Mass spectrometry (MS) probably represents the most important and versatile analytical tool for the qualitative and quantitative characterisation of matter in living and non-living systems. It is an indispensable tool for identifying unknown and determining known chemical compounds. Its impact is tremendous in both routine analyses like environmental, food, or clinical monitoring and research activities like proteomics and metabolomics, to name just a few examples. For such purposes, the dominating ionisation sources are surely electrospray ionisation (ESI), matrix-assisted laser desorption and ionisation (MALDI), and electron impact (EI) dedicated to the analysis of mostly organic compounds. Complementary to these techniques, elemental mass spectrometry often refers to ionisation sources that degrade any matter to its basic components, to the atoms and their corresponding ions. Although there are various possibilities to produce elemental ions, the primary source is an inductively coupled plasma (ICP). Since its first description in 1980, this technique (ICP-MS) has experienced enormous development in various aspects. Nowadays, extremely low detection limits are achievable for numerous elements of the periodic system of elements (in some cases down to pg L-1 levels). Potential spectral (isobaric and/or molecular) inferences can be controlled in a smart way (mainly by collision/reaction cell technologies) without significant loss of detection sensitivity. Together with its wide applicability in materials science, geochemistry, food control, and environmental science among others, ICP-MS has, therefore, matured into an indispensable analytical tool for trace and ultratrace determinations of multiple elements.

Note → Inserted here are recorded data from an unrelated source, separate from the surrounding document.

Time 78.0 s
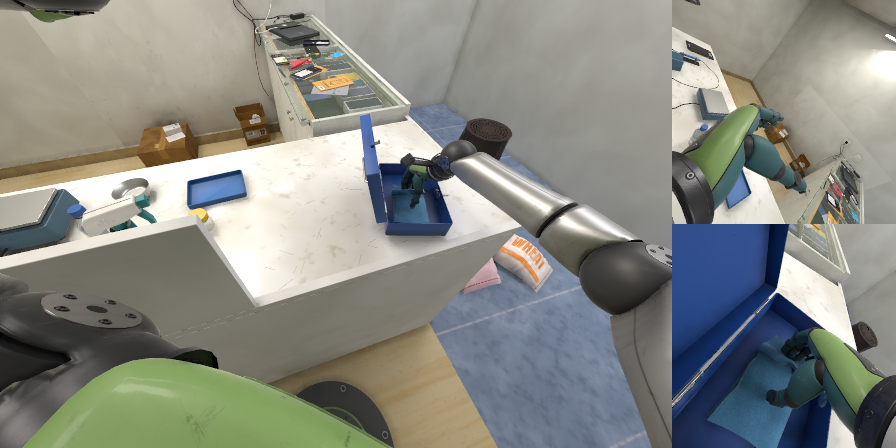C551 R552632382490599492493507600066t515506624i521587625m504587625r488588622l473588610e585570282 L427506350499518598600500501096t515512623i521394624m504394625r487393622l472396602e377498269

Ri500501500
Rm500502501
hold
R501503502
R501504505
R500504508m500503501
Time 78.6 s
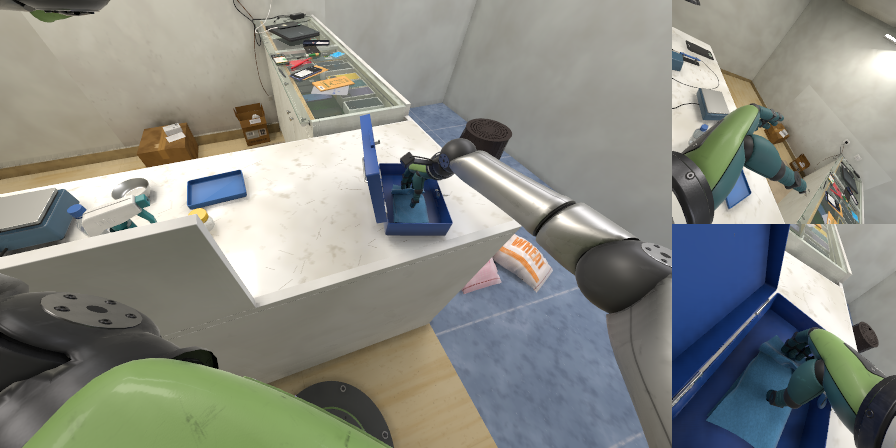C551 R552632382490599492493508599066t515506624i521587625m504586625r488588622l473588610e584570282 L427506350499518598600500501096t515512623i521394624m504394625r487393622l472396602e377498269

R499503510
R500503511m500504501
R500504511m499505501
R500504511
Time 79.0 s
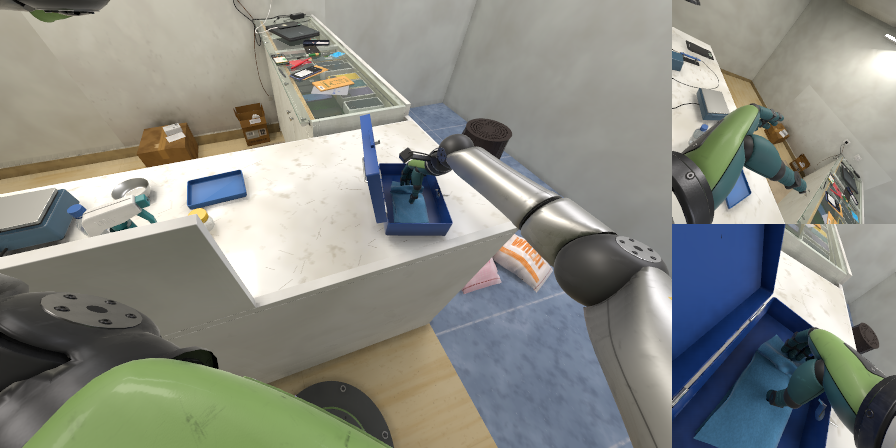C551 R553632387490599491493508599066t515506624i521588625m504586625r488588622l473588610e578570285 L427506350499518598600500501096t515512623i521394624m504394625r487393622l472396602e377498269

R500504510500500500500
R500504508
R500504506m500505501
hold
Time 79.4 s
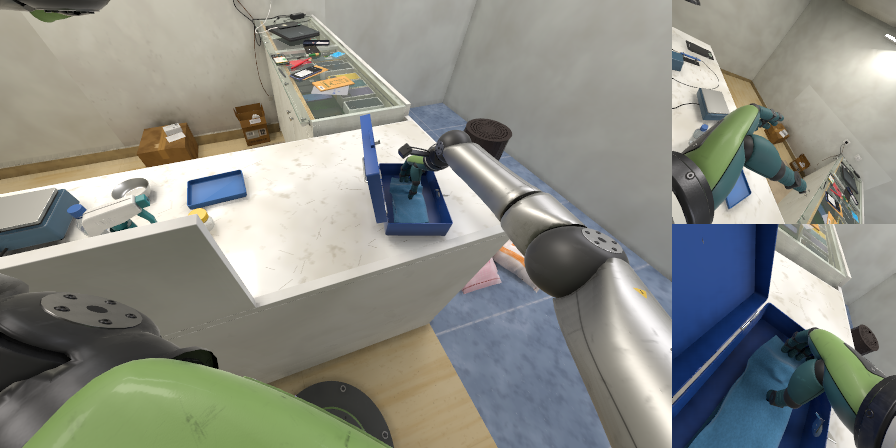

The present topical collection on Elemental Mass Spectrometry on Bioanalysis covers in total 24 contributions that reflect actual research and exciting tendencies on this topic. It represents a stimulating mixture of two trend articles, four critical reviews, three short communications, and 15 original articles. Even more exciting is the huge variety of scientific aspects and applications that have been covered. Sample preparation strategies for the determination of total elemental concentration have been highlighted in four articles. In this regard, also quality control aspects have been covered for the determination of rare earth and other less studied elements in reference materials. Total elemental analysis was also combined with biological techniques in order to study in vitro the degeneration in the retinal pigment epithelium. Elemental speciation—referring to the discrimination and determination of different compounds containing the same element—still represents high importance in the field of elemental mass spectrometry. Various contributions cover this topic with a focus on elements like arsenic, selenium, and technetium by the combination of liquid chromatography and ICP-MS. Furthermore, the complementary use of ESI- and ICP-MS gave insights into the metalation of thioredoxin by Au(I) therapeutic compounds. This investigation also links to another important topic that is covered within the collection: determination of biomolecules like proteins by ICP-MS techniques. In total, five research articles and reviews describe the usefulness of different quantitative methodologies to tackle such analytical challenges. Together with solid sampling techniques like laser ablation coupled to ICP-MS (LA-ICP-MS), both trace elements (even with a one-point calibration) and target proteins using labelled antibodies were quantitatively accessible. Imaging LA-ICP-MS was revealed as an important technique to explore detailed processes during bacterial infection, although some sample handling techniques—as shown in another study—were found to have a potential influence on the elemental concentrations and distributions in tissue sections.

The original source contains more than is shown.